I think the behavior of various sized drones in proximity to helicopters is going to become a necessary training item. There will be planned and unplanned close proximity of s/mUAS and the worst enemy is going to be having never thought of or discussed these operational what ifs.
Helicopters are slow, and they probably didn't have the rotor speed needed to yank the collective.
Hitting a 2kg drone would result in expensive repairs, e.g. $30K for replacement rotor blades and you still might crash.
I probably would have taken the hit but I'm much better off than the average R22 pilot who often operate or razor thin margins.
That said; my bet is that there was no drone. My guess is the student made a small mistake, the teacher took over and made a bigger mistake, and both want to keep their jobs/future carers. Drones make an easy target to lie about and are hated anyway. Not to say there are no irresponsible drone pilots, just currently I think it's more likely heli-pilot error at this stage. My hope is the GPS tracking in the phantom well let us know for sure.

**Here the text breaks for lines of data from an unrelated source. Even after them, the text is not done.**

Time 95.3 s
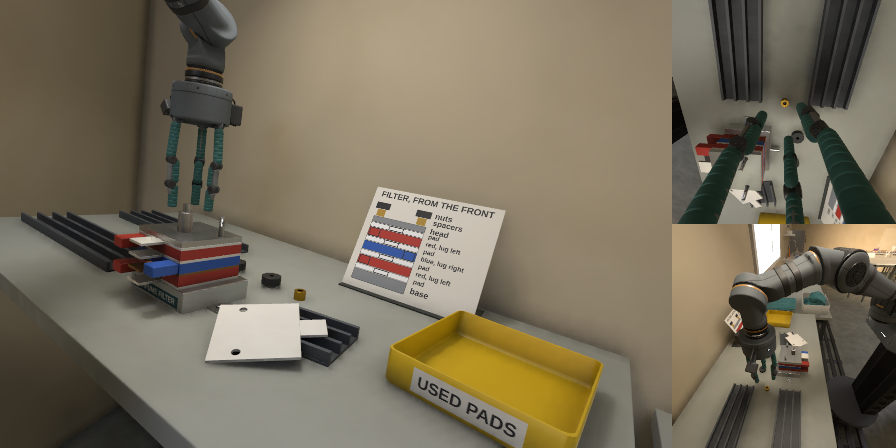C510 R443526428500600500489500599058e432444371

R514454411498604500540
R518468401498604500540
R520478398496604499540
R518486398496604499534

Drones have harder parts and I would expect hardness to play a big role in damage done. But it doesn't even need to be hard, raindrops can also do a fair amount of expensive damage.

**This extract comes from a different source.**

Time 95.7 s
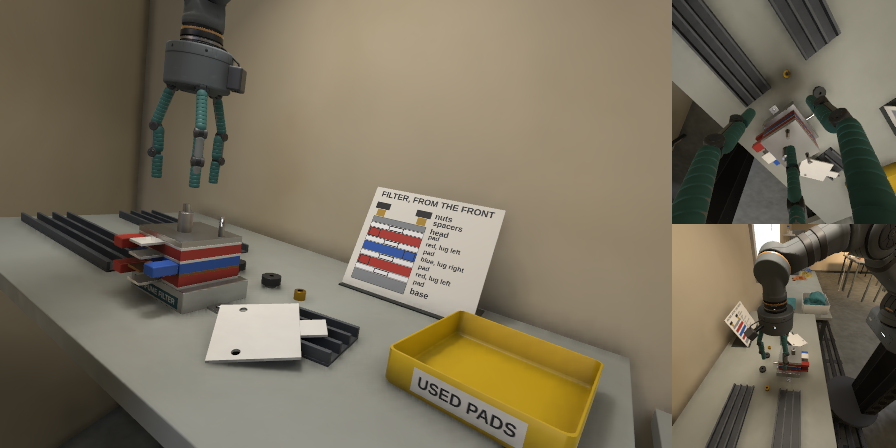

My guess is the student made a small mistake, the teacher took over and made a bigger mistake, and both want to keep their jobs/future carers. Drones make an easy target to lie about and are hated anyway.

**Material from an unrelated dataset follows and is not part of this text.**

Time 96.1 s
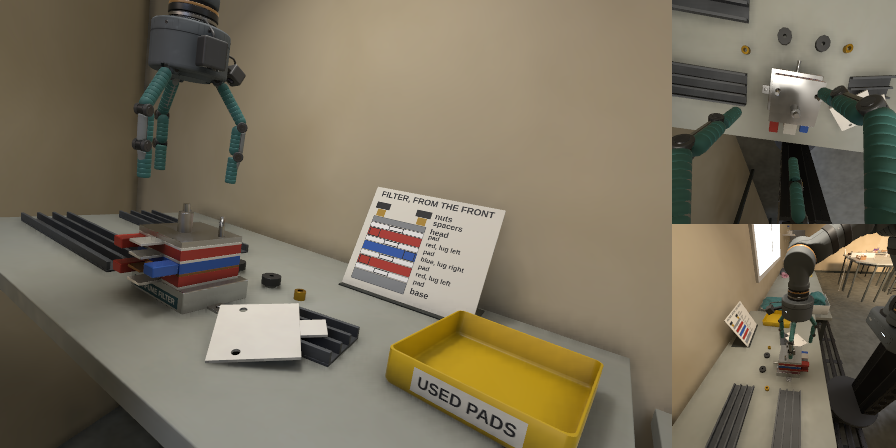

Ah, I consider them human with human faults and incentives. One really sad aspect is that a major killer of helicopter pilots is cutting corners on preventative maintenance in order to save money. I feel like we need to be honest on what people are like.
When making such points, it usually helps to talk about the systemic or situational factors pressuring people to do such things and to frame it as one plausible explanation that fits the scenario as presented rather than as an accusation.
You need to be very careful about making public accusations (or sounding like you are). That can seriously harm people's careers and lives.
I suspect that filing a false report with the NTSB would be a crime, in which case you'd be accusing the crew of breaking the law, perhaps even perjury.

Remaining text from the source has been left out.